They Walk the Line
Savannah’s Kylesa has always existed somewhere in the overlap of punk and metal. Since their first record in 2001, these sonic pioneers have developed their handcrafted blend of pure heaviness, ambient samples, dark melodies and shouted vocals. With their Prosthetic Records debut, To Walk A Middle Course, they have an opportunity to hit a much wider audience, but fall slightly short of their past brilliance.That’s not to say this is a bad record. From the opening notes of “In Memory” the album takes off with a full throttle intensity that leaves no breathing room between tracks. Guitarists/Vocalists Laura Pleasants and Phillip Cope trade lines and even double up for powerful choruses propelled by every ounce of breath they can muster. Bassist Corey Barhorst occasionally adds his deep growl to the mix, accenting Pleasants’s and Cope’s harsh harmonies.

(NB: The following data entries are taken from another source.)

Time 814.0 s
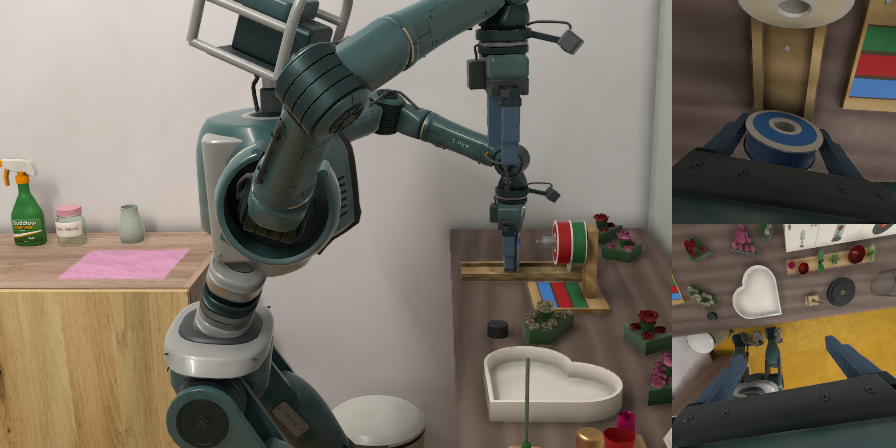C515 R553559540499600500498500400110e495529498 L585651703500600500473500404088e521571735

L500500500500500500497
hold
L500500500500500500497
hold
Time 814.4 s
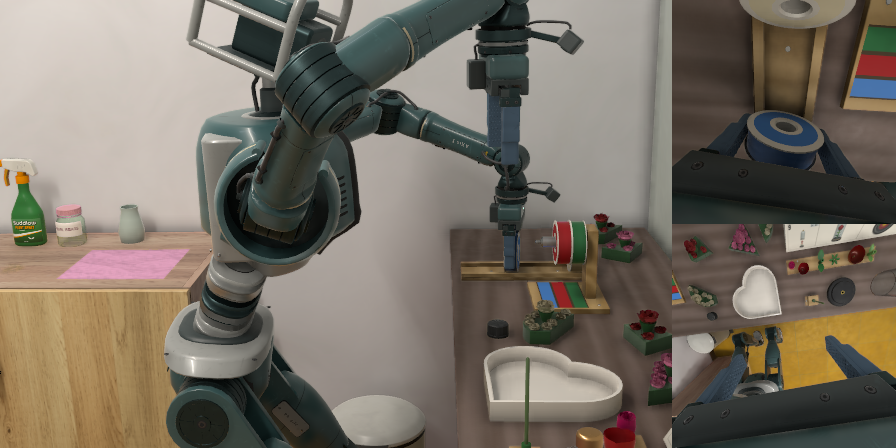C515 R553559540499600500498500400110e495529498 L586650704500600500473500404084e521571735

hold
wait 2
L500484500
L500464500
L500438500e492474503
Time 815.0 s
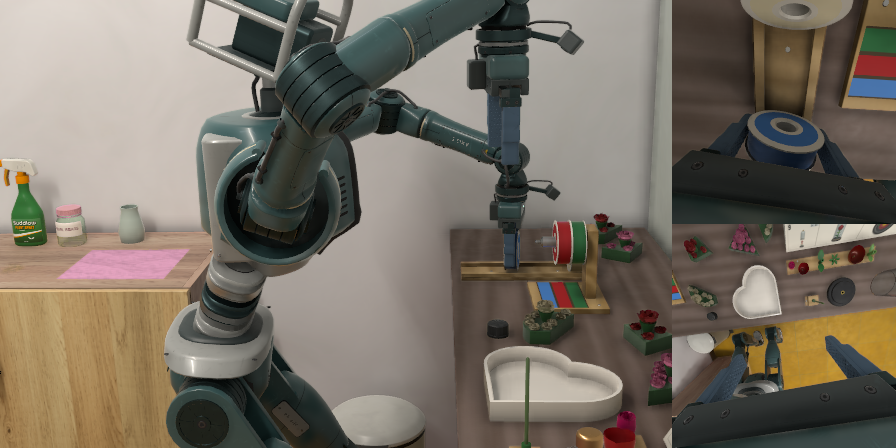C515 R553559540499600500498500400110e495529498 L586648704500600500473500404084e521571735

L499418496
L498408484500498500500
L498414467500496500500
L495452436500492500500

The upbeat “Bottom Line” is more hardcore-influenced, and is one of the tightest tracks. “Shatter the Clock” retains elements of their earlier work, while songs like “Welcome Mat to an Abandoned Life” and “Phantoms” play with some calmer prog elements that work especially well.
Every song takes multiple twists and turns through technical metal passages, sampled sound textures, low-tuned bone-rattling riffing and flanging quiet guitar melodies. This wide arsenal of styles has always been a favorite tactic of Kylesa, but this record seems to lack the focus of previous releases. Parts don’t flow as seamlessly into each other, and some songs lack the unifying theme that longtime fans have come to appreciate in their back catalog.
Like Mastodon, Kylesa refuses to succumb to strict genre definitions, and open-minded metal fans should definitely give this a listen.